Die Schaffung von mehr Raum würde es beiden medizinischen Einrichtungen ermöglichen, ihr Leistungsangebot zu erweitern, neue Fachkräfte einzustellen und die Patientenversorgung zu optimieren. Dies ist besonders wichtig angesichts der demografischen Entwicklung und des steigenden Bedarfs an Gesundheitsdienstleistungen.
Projektkosten und Bürgerentscheid
Die statischen Gegebenheiten und die Bauweise des bestehenden Gebäudes erlauben eine Aufstockung in leichter Holzkonstruktion. Diese zusätzliche Etage könnte durch Stützen stabilisiert werden. Die grobe Kostenschätzung für das gesamte Aufstockungsprojekt liegt zwischen 2,5 und 3 Millionen Franken. Die genauen Kosten hängen unter anderem von der Erschliessung der neuen Etage ab, beispielsweise von der Installation eines Aufzugs oder der Anpassung von Treppenhäusern.

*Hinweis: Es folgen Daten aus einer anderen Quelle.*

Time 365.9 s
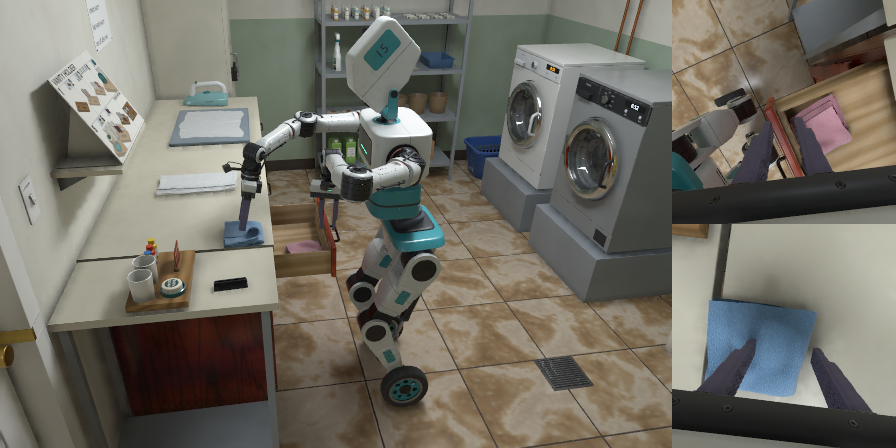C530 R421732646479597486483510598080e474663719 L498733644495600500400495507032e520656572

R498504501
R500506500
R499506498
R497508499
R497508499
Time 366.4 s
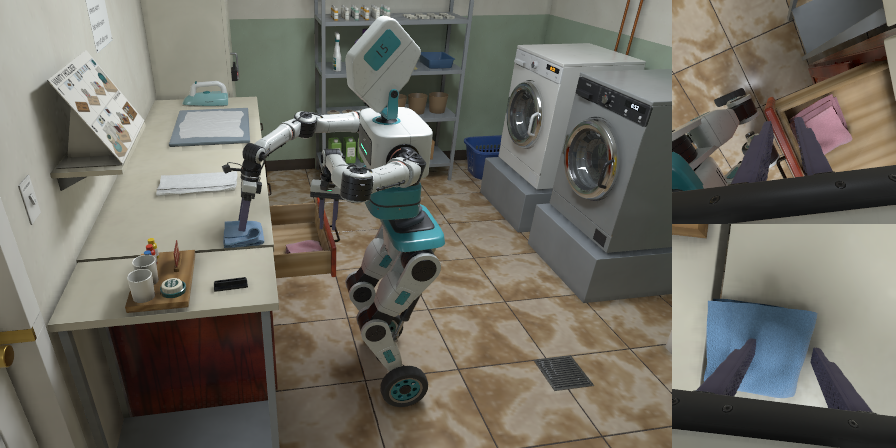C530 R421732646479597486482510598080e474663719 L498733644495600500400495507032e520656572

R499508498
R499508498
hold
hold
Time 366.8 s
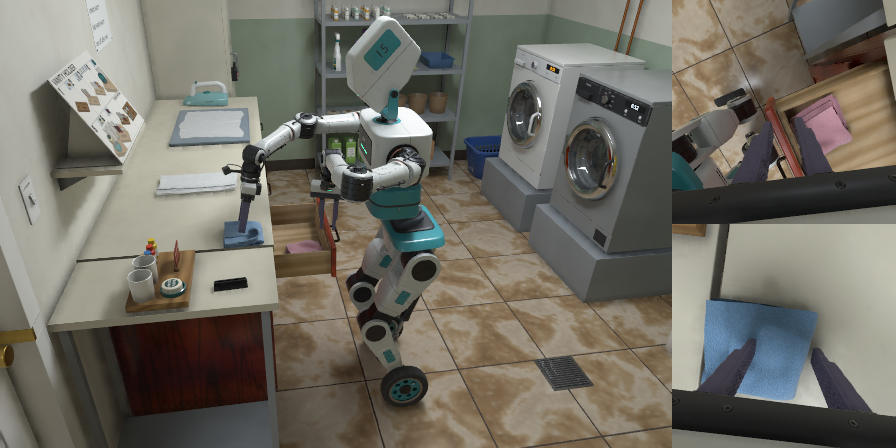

Für das Budgetjahr 2026 hat die Gemeinde Marthalen bereits 80'000 Franken für ein Vorprojekt eingestellt. Nach Abschluss dieser Planungsphase wird das Stimmvolk von Marthalen an der Urne über die Umsetzung des Projekts entscheiden. Dies unterstreicht die demokratische Entscheidungsfindung in der Gemeinde und gibt den Bürgern die Möglichkeit, direkt Einfluss auf wichtige Infrastrukturprojekte zu nehmen.
- Geschätzte Projektkosten: 2,5 bis 3 Millionen Franken
- Kosten für Vorprojekt im Budget 2026: 80'000 Franken
- Entscheidung: Durch Urnenabstimmung des Stimmvolks
Die Aufstockung des Gebäudes wäre eine nachhaltige Lösung, da sie nicht nur den aktuellen Raumbedarf deckt, sondern auch die Lebensdauer des Gebäudes verlängert und die Infrastruktur der Gemeinde zukunftssicher macht. Die Integration von Photovoltaik-Anlagen könnte zudem einen Beitrag zur Energiewende leisten und die Betriebskosten senken.
Das Projekt in Marthalen zeigt, wie ein unerwarteter Schaden als Katalysator für eine umfassende und zukunftsgerichtete Entwicklung dienen kann. Die Kombination aus notwendiger Sanierung und strategischer Erweiterung könnte einen erheblichen Mehrwert für die Gesundheitsversorgung der lokalen Bevölkerung schaffen.